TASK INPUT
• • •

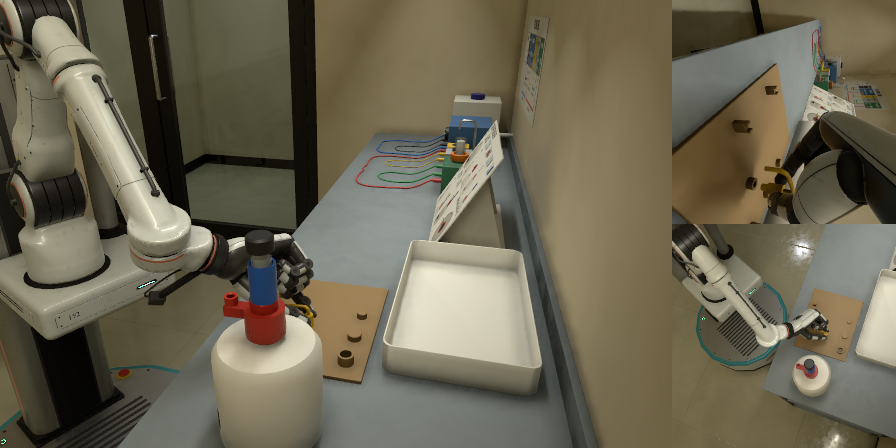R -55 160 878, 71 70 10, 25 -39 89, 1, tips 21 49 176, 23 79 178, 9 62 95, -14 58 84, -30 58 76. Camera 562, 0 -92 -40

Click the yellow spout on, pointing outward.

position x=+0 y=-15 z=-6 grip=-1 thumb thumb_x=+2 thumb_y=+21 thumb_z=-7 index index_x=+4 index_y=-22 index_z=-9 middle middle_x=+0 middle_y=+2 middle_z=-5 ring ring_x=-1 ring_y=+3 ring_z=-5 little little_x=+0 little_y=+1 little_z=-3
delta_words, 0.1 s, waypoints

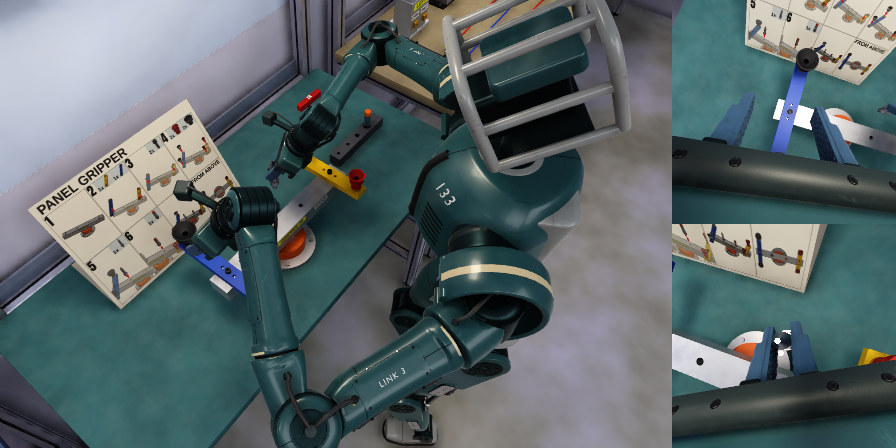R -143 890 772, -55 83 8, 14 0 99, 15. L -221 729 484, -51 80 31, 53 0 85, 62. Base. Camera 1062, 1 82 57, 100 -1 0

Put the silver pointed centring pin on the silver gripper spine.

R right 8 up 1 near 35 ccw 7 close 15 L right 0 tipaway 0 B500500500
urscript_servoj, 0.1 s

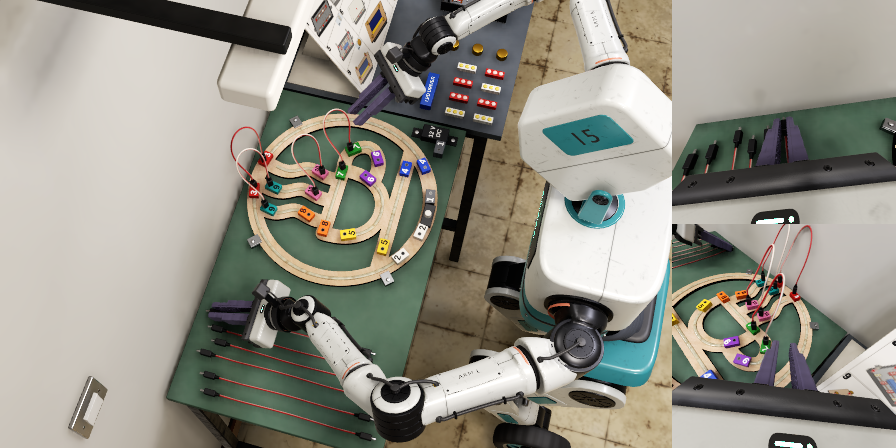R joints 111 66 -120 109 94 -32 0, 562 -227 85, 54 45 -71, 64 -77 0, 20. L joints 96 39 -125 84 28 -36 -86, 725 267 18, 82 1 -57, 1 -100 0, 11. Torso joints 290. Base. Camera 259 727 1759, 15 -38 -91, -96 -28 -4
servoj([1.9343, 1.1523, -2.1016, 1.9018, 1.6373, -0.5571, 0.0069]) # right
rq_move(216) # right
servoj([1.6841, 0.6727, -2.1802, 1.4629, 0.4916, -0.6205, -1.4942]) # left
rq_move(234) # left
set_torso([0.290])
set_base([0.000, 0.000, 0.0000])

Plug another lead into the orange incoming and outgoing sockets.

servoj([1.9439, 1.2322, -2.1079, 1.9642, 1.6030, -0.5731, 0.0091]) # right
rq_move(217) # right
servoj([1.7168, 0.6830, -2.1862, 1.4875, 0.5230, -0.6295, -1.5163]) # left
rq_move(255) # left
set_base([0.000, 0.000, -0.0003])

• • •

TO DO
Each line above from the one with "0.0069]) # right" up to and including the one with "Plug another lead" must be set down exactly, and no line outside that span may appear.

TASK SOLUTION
servoj([1.9343, 1.1523, -2.1016, 1.9018, 1.6373, -0.5571, 0.0069]) # right
rq_move(216) # right
servoj([1.6841, 0.6727, -2.1802, 1.4629, 0.4916, -0.6205, -1.4942]) # left
rq_move(234) # left
set_torso([0.290])
set_base([0.000, 0.000, 0.0000])

Plug another lead into the orange incoming and outgoing sockets.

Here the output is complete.